Principle and Protocol of Biuret Method
When the urea is heated to about 180 °C, one molecule of ammonia is released from two molecules of urea to form biuret (NH2-CO-NH-CO-NH2). Biuret combines with Cu2+ in alkaline solution to form purple complex, which is called biuret reaction.
The protein contains more than two peptide bonds, so there is a biuret reaction. In alkaline solution, protein forms a purple red complex with Cu2+. Its color is in direct proportion to the concentration of protein, but has nothing to do with the relative molecular weight of protein and amino acid composition. Therefore, the protein content can be determined by colorimetry. In addition to -CONH-, this reaction is also found in -CONH2-, -CH2-, NH2-, -CS-CS-NH2 and other groups. Under certain conditions, the solution of the unknown sample reacts with the standard protein solution at the same time, and the color is compared at 540-560 nm. The unknown protein concentration can be calculated from the standard curve of the standard protein.

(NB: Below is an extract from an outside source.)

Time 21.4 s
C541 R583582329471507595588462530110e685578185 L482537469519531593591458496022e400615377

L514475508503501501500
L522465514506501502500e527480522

1. Main Instruments and Equipment
Micropipette, ultraviolet visible spectrophotometer, quartz cuvette, balance.
2. Experimental Materials
Protein samples extracted by various methods.
3. Main reagents
Sample solution*1
Protein standard solution (10 mg/mL): accurately weigh 50 mg of bovine serum albumin and prepare 10 mg/mL with 5 mL of sample solution.
Biuret reagent: weigh 1.50 g of copper sulfate (CuSO4 · 5H2O) and 6.0 g of potassium sodium tartrate (KNaC4H4O6 · 4H2O), dissolve them with 500 mL of water, add 300 mL of 10 % NaOH solution under stirring, dilute them with water to 1L, and store them in a plastic bottle*2 (or a bottle coated with paraffin on the inner wall).
1. Standard Curve Method
(1) Take 7 tubes and add reagents according to Table 2-1-3
Table 2-1-3 Preparation of Protein Standard Curve*3
| Reagent | Test tube number | ||||||
| 1 | 2 | 3 | 4 | 5 | 6 | 7 | |
| Standard solution /mL | - | 0.1 | 0.2 | 0.4 | 0.6 | 0.8 | 1 |
| Sample solution /mL | 0.1 | 0.9 | 0.8 | 0.6 | 0.4 | 0.2 | - |
| Protein concentration mass /(mg/mL) | - | 1 | 2 | 4 | 6 | 8 | 10 |
Figure 2-1-3 Standard Curve of Biuret Method
(2) Add 4mL biuret reagent into each tube. After fully shaking, place it at room temperature (20-25°C) for 30min, and conduct colorimetric measurement at 540mm. Use the first tube without protein solution as the blank control solution. The standard curve is drawn with the protein content as the abscissa and the absorbance value as the ordinate (Figure 2-1-3).
2. Determination of Protein Content in Samples
Take 1mL of protein sample to be tested, add 4.0mL of biuret reagent, mix well and place for 30min, then measure the absorbance value by colorimetry under the wavelength of 540mm, and find out the mass concentration of protein according to the standard curve. Note that the mass concentration of the sample shall not exceed 10mg/mL *4. If it exceeds this mass concentration, the corresponding multiple shall be diluted, and the measured result shall be multiplied by the dilution multiple to obtain the true mass concentration of the protein sample to be tested.
1. It must be determined by colorimetry within 30min after color development. The time from color development to color comparison of each tube shall be as consistent as possible.
2. When a large amount of fatty substances exist at the same time, a turbid reaction mixture will be produced. At this time, ethanol or petroleum ether can be used to clarify the solution, centrifugate it, and then take the supernatant for determination.
* 1 This can be distilled water, protein buffer solution or salt solution. Depending on the sample dissolution solution.
* 2 This reagent can be stored for a long time. If a black precipitate appears in the storage bottle, it needs to be reconstituted.
* 3 Standard solution preparation.
*4 In a certain concentration range, the absorbance is proportional to the protein concentration.